Search code examples
pythonkerasdata-sciencelstmtf.keras

Keras continuous training with DB


I am new to Keras and still looking for ways for continuous training the model. Since my dataset is very large to store in memory, I am supposed to store in a DB (NoSql DB- MongoDb or HBase) and train records as batch wise. My model LSTM - multi input & outputs. How my current trainings and prediction are as following.

model = Sequential()
model.add(LSTM(64, input_shape=in_dim, activation="relu"))
model.add(Dense(out_dim))
model.compile(loss="mse", optimizer="adam")
model.summary()

model.fit(xtrain, ytrain, epochs=100, batch_size=12, verbose=0)    
ypred = model.predict(xtest)

However, still I am looking for very clear and simple samples that shows how to feed batch wise records pulled from DB to train the model.


Solution

  • If your dataset is very large and cannot be stored in memory, then write a generator which generated a batch of data at a time. You can then use fit_generator to train on the generator output.
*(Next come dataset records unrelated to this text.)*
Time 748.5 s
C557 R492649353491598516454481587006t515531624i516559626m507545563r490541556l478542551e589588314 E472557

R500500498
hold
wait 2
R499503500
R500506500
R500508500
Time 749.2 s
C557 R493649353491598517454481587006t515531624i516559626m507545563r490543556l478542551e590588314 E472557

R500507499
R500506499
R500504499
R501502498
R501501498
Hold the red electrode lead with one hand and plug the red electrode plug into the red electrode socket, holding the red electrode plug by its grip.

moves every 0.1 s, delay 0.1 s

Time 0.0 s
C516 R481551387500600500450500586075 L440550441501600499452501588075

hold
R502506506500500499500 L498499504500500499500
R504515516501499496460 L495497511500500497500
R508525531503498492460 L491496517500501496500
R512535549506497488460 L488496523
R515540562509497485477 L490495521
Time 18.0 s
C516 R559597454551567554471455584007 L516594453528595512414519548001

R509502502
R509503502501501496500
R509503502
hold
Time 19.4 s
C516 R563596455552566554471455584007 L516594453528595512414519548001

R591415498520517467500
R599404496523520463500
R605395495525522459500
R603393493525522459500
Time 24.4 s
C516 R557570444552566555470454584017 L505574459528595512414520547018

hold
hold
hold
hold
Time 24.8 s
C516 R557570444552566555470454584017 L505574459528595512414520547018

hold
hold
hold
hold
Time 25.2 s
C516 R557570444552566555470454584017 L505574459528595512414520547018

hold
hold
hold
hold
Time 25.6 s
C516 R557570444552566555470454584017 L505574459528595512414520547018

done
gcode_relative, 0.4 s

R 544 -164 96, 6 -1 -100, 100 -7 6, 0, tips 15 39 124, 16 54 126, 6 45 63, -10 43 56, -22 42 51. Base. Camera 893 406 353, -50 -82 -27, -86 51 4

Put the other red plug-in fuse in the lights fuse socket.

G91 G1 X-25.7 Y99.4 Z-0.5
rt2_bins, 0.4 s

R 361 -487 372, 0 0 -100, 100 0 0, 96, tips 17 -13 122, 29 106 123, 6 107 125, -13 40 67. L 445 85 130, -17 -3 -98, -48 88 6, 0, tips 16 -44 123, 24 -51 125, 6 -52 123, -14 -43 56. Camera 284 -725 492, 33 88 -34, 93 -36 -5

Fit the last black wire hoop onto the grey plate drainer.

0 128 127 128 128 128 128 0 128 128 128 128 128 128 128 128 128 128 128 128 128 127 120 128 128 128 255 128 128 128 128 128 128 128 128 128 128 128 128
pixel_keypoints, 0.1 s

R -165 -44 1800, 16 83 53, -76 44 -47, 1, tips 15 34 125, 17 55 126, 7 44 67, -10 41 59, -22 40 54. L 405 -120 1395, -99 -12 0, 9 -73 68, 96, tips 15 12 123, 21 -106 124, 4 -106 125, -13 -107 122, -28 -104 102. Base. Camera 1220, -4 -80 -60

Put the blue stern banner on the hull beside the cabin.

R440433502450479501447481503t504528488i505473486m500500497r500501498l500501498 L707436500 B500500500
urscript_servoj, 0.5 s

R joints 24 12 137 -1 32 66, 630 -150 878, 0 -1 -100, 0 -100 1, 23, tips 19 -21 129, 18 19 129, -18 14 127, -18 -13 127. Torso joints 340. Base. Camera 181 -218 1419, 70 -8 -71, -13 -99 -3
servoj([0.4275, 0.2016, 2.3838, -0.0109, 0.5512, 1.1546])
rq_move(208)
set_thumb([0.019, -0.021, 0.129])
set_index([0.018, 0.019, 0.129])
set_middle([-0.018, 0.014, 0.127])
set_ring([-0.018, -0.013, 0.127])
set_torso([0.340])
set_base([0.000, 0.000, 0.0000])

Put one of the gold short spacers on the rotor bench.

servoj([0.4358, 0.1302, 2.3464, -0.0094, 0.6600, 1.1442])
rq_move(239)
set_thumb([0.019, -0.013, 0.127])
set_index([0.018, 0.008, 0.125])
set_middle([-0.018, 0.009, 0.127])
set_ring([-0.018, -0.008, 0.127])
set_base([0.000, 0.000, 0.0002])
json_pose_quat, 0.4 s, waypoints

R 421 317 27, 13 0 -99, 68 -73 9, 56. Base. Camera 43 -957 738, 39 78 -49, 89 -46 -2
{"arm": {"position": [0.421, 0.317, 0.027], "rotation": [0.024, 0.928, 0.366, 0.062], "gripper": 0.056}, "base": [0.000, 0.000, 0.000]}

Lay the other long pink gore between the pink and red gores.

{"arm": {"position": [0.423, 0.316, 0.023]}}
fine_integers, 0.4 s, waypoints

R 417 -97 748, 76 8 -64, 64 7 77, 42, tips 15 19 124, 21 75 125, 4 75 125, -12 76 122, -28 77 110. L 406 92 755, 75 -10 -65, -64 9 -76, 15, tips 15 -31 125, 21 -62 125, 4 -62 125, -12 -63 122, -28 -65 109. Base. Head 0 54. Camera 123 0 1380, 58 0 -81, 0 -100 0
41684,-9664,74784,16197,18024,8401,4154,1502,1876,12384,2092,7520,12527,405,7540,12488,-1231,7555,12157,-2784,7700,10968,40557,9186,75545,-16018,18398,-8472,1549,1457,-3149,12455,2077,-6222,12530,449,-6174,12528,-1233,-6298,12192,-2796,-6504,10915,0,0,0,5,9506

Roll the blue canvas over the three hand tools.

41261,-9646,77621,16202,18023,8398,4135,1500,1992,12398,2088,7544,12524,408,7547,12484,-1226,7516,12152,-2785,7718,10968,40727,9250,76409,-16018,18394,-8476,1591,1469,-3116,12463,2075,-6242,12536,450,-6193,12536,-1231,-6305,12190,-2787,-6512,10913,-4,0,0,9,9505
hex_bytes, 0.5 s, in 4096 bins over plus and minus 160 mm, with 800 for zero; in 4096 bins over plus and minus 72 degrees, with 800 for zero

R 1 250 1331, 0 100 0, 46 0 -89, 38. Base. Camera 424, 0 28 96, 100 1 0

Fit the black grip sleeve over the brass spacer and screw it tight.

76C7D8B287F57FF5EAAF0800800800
If you can code the generator in a way it can be pickled then you can use use_multiprocessing feature of the fit_generator to run the generator on multiple processes and keep multiple batch ready which significantly reduces the disk I/O wait time.

    Sample code

    import keras
    import numpy as np
    
    # Dummy database class
    class DB:
      def get_total_records_count(self):
        return 1e6
      
      def read_records_at(self, ids):
        X = np.random.randn(len(ids), 50)
        y = np.random.randint(0, 5, len(ids))
        return X, y
    
    # Generator which generate a batch at a time
    class DataGenerator(keras.utils.Sequence):
      def __init__(self, db, batch_size=32):
        self.db = db
        self.n = self.db.get_total_records_count()
        self.idx = np.arange(self.n)
        self.batch_size = batch_size
    
      def __len__(self):
        return int(np.floor(self.n / self.batch_size))
    
      # Generate a batch of (X, y)
      def __getitem__(self, index):
        idxs = self.idx[index*self.batch_size:(index+1)*self.batch_size]
        return self.db.read_records_at(idxs)
    
    model = keras.models.Sequential()
    model.add(keras.layers.Dense(5, input_dim=(50)))
    model.compile(optimizer='sgd', loss='sparse_categorical_crossentropy')
    
    df = DataGenerator(DB(), 4)
    model.fit_generator(df)
    

    Output

    Epoch 1/1
    250000/250000 [==============================] - 380s 2ms/step - loss: 7.1443
    <keras.callbacks.callbacks.History at 0x7fa3ff150048>